Core Finding: Fixed Tree Structures Are Not a 'Universal Key'

Among current mainstream symbolic regression methods, one important paradigm involves first fixing a tree structure composed of operators, assigning learnable weight parameters to its nodes, and then performing end-to-end training via gradient descent. The structure of this tree — including which operators appear at which positions and how variables are introduced — is typically preselected and uniformly applied to all target formulas to be solved.

The paper's core question is very straightforward: Is this 'select once, apply everywhere' strategy reasonable? Do different tree structures lead to drastically different formula recovery results?

The researchers designed three different tree structures for comparative experiments, with all three sharing the same set of operators and target formula library. The experimental results clearly demonstrated that different architectures exhibit significant performance differences when facing the same set of target formulas. Formulas that certain structures could successfully recover might be completely undiscoverable under a different structure.

In-Depth Analysis: The Double-Edged Sword of Architectural Bias

Why Does Architecture Matter So Much?

From a mathematical perspective, a fixed operation tree essentially defines a "function search space." Different tree structures imply different search spaces, and gradient descent can only find optimal solutions within a given space. If the target formula happens to fall outside the search space defined by a particular architecture, then no matter how powerful the optimization algorithm is, it cannot find the correct answer.

This phenomenon is known as "inductive bias" in machine learning. Appropriate inductive bias can accelerate learning and improve generalization, but inappropriate bias becomes an obstacle to discovering true underlying patterns.

Rethinking Existing Methods

This finding raises an important warning for the current symbolic regression field. Many existing methods treat architecture choice as a secondary engineering decision during design, rather than a critical scientific question. The paper's experimental results remind researchers:

• Single architectures have blind spots: No single fixed structure can cover all possible target formulas
• Benchmarks may be biased: If evaluation only uses formula sets that "naturally match" a specific architecture, the method's true capability may be overestimated
• Architecture search deserves more investment: Automatically selecting or combining multiple architectures may be a key direction for improving symbolic regression performance

Future Outlook: Toward Adaptive-Architecture Symbolic Regression

This research points to several directions worth deep exploration for the future development of symbolic regression.

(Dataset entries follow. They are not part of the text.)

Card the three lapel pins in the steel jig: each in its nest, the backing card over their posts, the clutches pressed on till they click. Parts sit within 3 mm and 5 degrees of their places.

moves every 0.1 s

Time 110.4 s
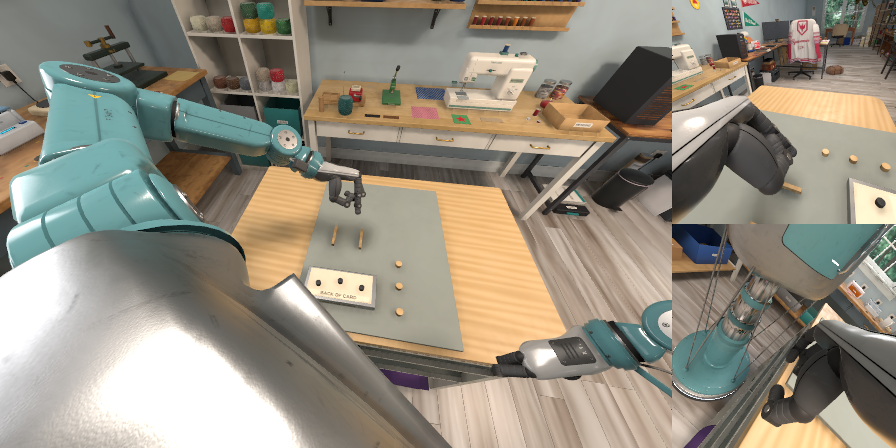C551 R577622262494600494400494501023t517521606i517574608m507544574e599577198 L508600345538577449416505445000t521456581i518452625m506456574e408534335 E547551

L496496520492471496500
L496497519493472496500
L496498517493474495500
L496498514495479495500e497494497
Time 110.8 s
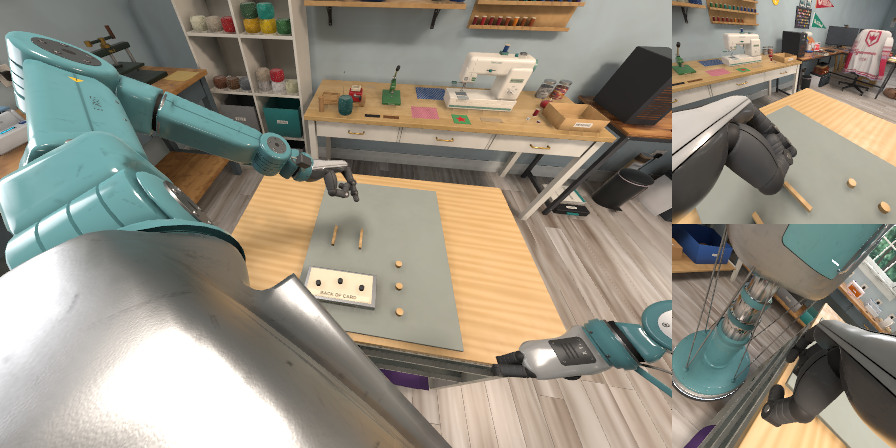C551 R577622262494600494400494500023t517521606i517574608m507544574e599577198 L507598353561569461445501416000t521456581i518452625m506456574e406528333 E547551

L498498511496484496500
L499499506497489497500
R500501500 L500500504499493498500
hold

First, dynamic architecture search may become standard in next-generation symbolic regression systems. Similar to the success of Neural Architecture Search (NAS) in deep learning, symbolic regression also needs to develop methods that can automatically adjust operation tree structures based on data characteristics.

Second, multi-architecture ensemble strategies may offer a more practical solution. By simultaneously running operation trees with multiple different structures and comprehensively evaluating the results, the blind-spot risks introduced by any single architecture can be effectively reduced.

Finally, this work once again underscores a deep issue in "explainable AI" research: The tools we use to discover knowledge profoundly influence what knowledge we are able to discover. On the path toward using AI to automatically uncover scientific laws, understanding and overcoming the limitations inherent in our methods is just as important as improving algorithmic performance.

For symbolic regression and the broader AI for Science field, this paper delivers a clear signal — before focusing on "how to optimize," perhaps we first need to seriously consider "in what space are we optimizing."